The Homestretch Is The Hardest Part Of The Race.

Finishing Is Part Of Every Process In Life. Yoga Can Help Us Learn To Do It Well.

Are there any harder weeks in the school year than the ones that follow Memorial Day? I honestly can’t blame my kids for resisting their early-morning-get-ready-for-school wake up calls. After all, didn’t we just kick off the 2011 summer with a three day weekend? I, too, would prefer to laze around the pool than get back into my regularly scheduled life! Alas, lazy mornings and afternoons at the pool will have to wait. While we can see the finish line, we’re not there yet. We’ve rounded the last bend in the school year and entered the homestretch. Somehow, we need to pull it together and focus for three more weeks.

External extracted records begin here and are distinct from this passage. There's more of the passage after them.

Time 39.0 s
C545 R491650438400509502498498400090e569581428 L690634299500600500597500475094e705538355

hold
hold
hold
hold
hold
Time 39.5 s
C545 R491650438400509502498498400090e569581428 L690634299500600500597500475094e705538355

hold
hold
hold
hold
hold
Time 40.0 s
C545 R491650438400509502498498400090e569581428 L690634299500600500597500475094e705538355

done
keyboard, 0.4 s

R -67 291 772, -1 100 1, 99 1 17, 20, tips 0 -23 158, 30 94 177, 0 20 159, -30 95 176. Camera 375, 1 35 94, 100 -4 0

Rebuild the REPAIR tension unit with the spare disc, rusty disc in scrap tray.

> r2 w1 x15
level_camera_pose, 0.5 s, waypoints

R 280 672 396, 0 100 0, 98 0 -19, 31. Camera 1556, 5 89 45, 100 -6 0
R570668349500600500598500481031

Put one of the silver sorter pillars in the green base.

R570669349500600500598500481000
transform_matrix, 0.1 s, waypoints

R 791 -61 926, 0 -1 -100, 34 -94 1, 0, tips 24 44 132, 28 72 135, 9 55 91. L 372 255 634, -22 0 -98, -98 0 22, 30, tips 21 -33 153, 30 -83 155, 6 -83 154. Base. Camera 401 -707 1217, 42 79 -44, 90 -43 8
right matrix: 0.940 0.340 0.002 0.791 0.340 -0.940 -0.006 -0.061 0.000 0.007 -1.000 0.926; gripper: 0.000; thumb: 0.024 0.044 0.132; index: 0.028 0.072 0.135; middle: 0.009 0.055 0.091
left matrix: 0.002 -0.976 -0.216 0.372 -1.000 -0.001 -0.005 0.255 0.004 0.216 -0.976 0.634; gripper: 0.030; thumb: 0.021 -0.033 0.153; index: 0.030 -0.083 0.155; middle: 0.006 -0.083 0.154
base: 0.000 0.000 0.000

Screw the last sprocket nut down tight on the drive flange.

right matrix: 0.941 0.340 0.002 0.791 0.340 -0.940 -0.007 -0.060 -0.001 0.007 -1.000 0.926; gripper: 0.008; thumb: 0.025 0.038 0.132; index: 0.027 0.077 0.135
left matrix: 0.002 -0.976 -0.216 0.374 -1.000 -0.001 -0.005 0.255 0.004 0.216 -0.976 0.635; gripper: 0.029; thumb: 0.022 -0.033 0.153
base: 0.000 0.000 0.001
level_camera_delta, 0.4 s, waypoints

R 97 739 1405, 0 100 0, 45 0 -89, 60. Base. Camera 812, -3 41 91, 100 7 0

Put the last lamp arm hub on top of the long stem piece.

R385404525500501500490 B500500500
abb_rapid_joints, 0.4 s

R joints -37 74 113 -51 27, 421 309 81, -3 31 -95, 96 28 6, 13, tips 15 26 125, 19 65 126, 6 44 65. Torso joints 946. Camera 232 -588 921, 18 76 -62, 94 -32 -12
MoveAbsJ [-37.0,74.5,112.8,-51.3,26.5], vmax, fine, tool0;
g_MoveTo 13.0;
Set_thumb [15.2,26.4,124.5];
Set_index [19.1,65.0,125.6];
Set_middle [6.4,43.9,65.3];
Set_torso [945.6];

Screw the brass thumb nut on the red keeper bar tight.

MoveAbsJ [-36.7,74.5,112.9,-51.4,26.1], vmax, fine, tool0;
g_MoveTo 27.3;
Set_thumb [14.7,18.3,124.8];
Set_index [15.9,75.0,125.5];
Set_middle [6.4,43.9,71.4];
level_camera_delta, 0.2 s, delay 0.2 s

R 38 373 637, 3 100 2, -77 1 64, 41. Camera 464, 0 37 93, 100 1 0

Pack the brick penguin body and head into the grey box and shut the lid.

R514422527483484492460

The homestretch can be the most important and dramatic leg of any race. During the homestretch, some racers who have been out in front the whole time suddenly lose steam and drop to the back of the pack. Other racers tap into a hidden reservoir of energy and kick into high gear, dashing from the middle of the pack to cross the finish line ahead of everyone else. Still others hold steady, staying true to their pace and finish the race just as they’d planned all along.

We run innumerable metaphorical races in life. For most of our lives, as children and then as parents, annually we face the end of the school year. Seasons can challenge us in the same way. Who hasn’t cringed at a late spring snow storm or one surprisingly brutal day of heat just when you thought fall was here to stay? Projects at work can have a similar arc of high energy beginnings, focused middles and exhausted endings. Many home improvement projects follow the same pattern — think about painting the master bedroom or re-landscaping the yard. Upheavals like new jobs and relocations create finish lines in our lives where we need to buckle down and finish things up even when our hearts and minds are headed in entirely new directions. Even vacations can tax our staying power as we are tempted to get on the computer and phone while still away in order to minimize the pile-up of work upon our return.

What kind of “racer” we are depends on many variables, some we can control — how hard we’ve been pushing ourselves all along, what we had for dinner the night before and what kind of shape we were in before the starting gun sounded.  And some are beyond our control — the heat, the humidity, our health that morning. The most important variable, however, comes from deep within us. Some of us have it naturally. Others work to develop it. With practice, however, it is available to us all. In a nutshell, it is our ability to stick-to-it. It’s our ability to, even when we’ve glimpsed the finish line, take a deep breath and keep on plugging. It’s a deep seated belief that quitters never win and winners never quit.

Though I don’t consider myself a quitter (my mom and dad didn’t raise me that way!), I sometimes struggle in the homestretch. It’s definitely harder for me to maintain my enthusiasm and energy as things are winding down than it is in the beginning. I began to recognize this less-than-admirable trait on my mat. Yoga offers us a great way to practice seeing something through to the very end. Have you ever been tempted to slip out of class early to get on with your day? Perhaps you were dreading the backbends or the inversions? Perhaps you had so much on your list for the day that savasana (corpse pose) seemed like a waste of time? On days like that it can take real will power not only to stay until the end, but to continue to invest each breath and each movement with all of your energy and focus.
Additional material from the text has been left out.